這戲精的人設,哥可以說是立得是非常穩了。
他努力了這麼多年,也算是求仁得仁。
吃飽了飯,照例是雲铎歸置餐桌,刷鍋洗碗。
曹琛就是再沒眼色也看出來,自己今天沖了兄弟的好事兒,隻怕人家是不能待見自己了。他眼珠一轉,決定巴結妹子讨個好兒。于是曹琛就拽住甄蓁,倆人肩并肩地癱在沙發上,敷着五百塊錢一張的黃金鑲鑽美容面膜,快樂地聊起大天。聊天這事兒曹琛在行,隻要他想,自己對着河沿兒都能用幾種方言嘚吧好幾個鐘頭,不帶重樣兒的。要是他剜心想哄甄蓁開心,那是分分鐘的手到擒來。于是曹琛就開始給甄蓁說些個演藝明星的秘聞動向:某某偷着談戀愛了個大款富婆,不慎讓人曝光,趕緊否認說那女的是他二姨,結果讓富婆給撓了;某某正忙着減肥呢,一個月前迪拜定做的禮服錯了尺碼兒,要發回去改,鬼子出門不認賬了,金光閃閃的衣服多好看?可是她腰塞不進去了……;某某上新戲,看着劇本就來氣,非讓編劇給他改個地下黨當一當,編劇一看時間線還是有皇上那年呢當場就厥過去了……

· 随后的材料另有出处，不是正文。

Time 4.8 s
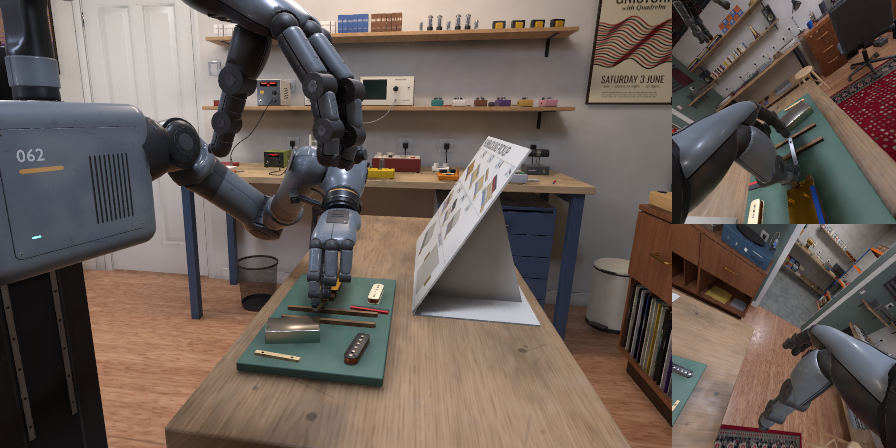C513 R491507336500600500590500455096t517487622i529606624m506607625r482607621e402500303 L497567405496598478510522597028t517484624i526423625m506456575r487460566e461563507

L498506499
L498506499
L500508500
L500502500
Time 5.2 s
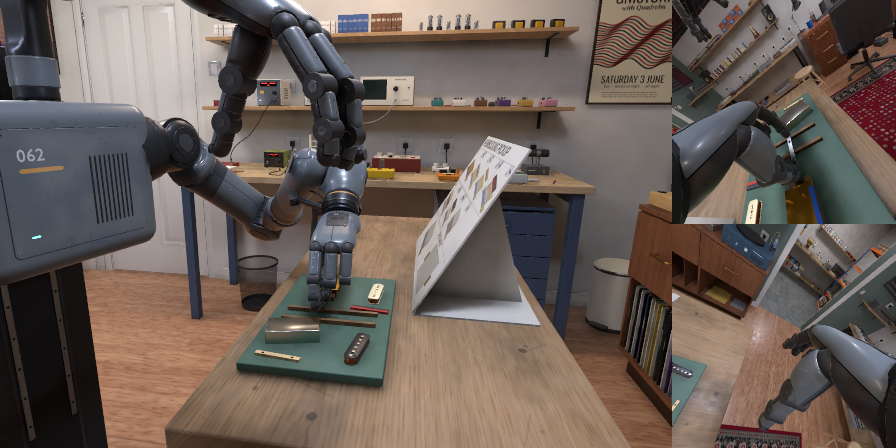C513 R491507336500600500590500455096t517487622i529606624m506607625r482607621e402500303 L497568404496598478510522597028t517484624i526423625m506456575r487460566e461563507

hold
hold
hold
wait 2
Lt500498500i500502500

這兩人開開心心地串着老婆舌頭,甄蓁聽得津津有味,喜笑顔開的。
要說這宮鬥戲是不好演,這廂言語有趣的曹貴人巴結上甄天子言笑晏晏地還沒有十分鐘,那邊兒怒氣沖沖地一宮主位雲娘娘就反拖着四十米的菜刀殺過來了。
他不由分說提溜着曹琛的耳朵把他給拽起來:“你!别聊了!刷碗去!”
曹琛慘叫:“為什麼是我?”
雲铎橫眉立目:“因為我裡見不得閑人!”
曹琛掙紮:“我不!我沒閑着。我給妹子說笑話哄她開心呢!”
雲铎咬牙切齒:“她看你幹活兒這笑話兒一樣開心!”
于是,就這麼着,剛剛承寵的曹貴人就給發配到辛者庫幹活兒去了。
更可恨地是雲铎還抱着甄蓁去觀刑,他一邊兒看一邊兒跟甄蓁商量:“你說他這次回來,沒有外人知道吧?要不然我們幹脆把他沉了石頭墜海裡算了。神不知來鬼不覺。那一箱子面膜你就可以直接繼承了慢慢敷好不好?”

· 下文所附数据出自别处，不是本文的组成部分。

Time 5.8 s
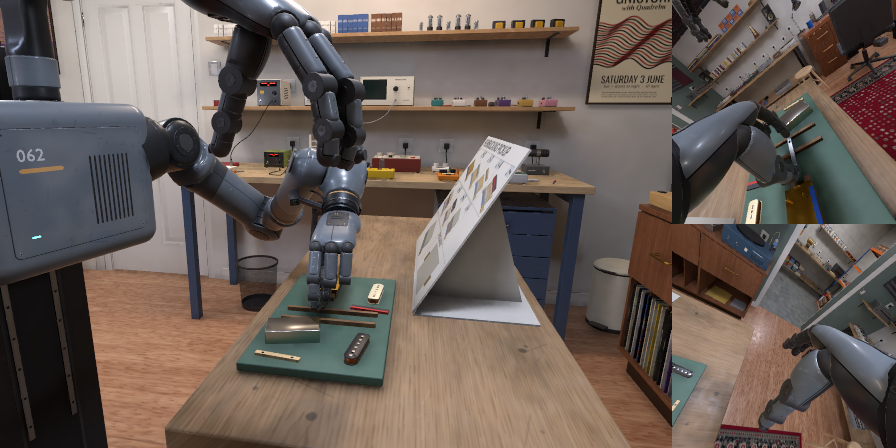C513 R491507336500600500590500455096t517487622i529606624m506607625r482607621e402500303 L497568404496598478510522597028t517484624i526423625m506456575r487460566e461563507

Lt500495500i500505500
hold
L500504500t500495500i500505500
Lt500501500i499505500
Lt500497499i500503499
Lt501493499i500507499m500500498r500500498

曹琛系着圍裙,悲憤大喊:“雲铎你這個謀财害命的小人!我就是死了也要投胎到你們家當個敗家兒子!把面膜都貼完了再死,坑你個老來無子!”
甄蓁摸着面膜,不鹹不淡地勸:“雲铎哥也不用那麼狠,還不如用把那些面膜煳在他臉上,讓他一次活活美死得了。”
雲铎點點頭:“還是妹妹說的對。”說着,這賤人就抱着妹子回房去了。
臨走還不忘給曹琛一個洋洋得意的眼神。
是夜,穿着圍裙,帶着套袖的曹琛老師,好容易收拾完了廚房,洗好了衣服,打掃了浴室,托着疲憊的身軀回到了屬于自己的小小閣樓。
那一刻,人生至暗,天地無光。
曹琛覺得自己簡直就是姨媽姨夫不愛看的哈利波特,叔叔跟嬸子都不待見的路明非,讓大魔王後母給雪藏折磨的灰閨女……
窗外一輪孤月,屋裡一盞青燈,秋風吹來,形單影隻。
曹琛越想越委屈,越想越難過,正在萬念俱灰的時候,突然手機屏幕一亮,有微信進來。
一個富有磁性的女聲對他說:曹琛老師,聽說您節目遇了台風,沒能按時錄制,我看布景的架子都倒了不少,您人沒事吧?
頭像是一朵嬌豔可人的牡丹花,署名:洛昭陽。
曹琛微微地抿了抿嘴角兒,搔了搔腦袋,有點兒不好意思地笑了出來。你說有心的是真有心,這隔着十萬八千裡的人家還惦記着我。
曹琛假眉三道地咳嗽了好幾聲,調準了音兒,拿了個羅密歐的腔調回複:洛總,我沒事兒。謝謝你關心。
發過去,又急忙撤了回來,覺得自己這拿腔拿調,挺傻的。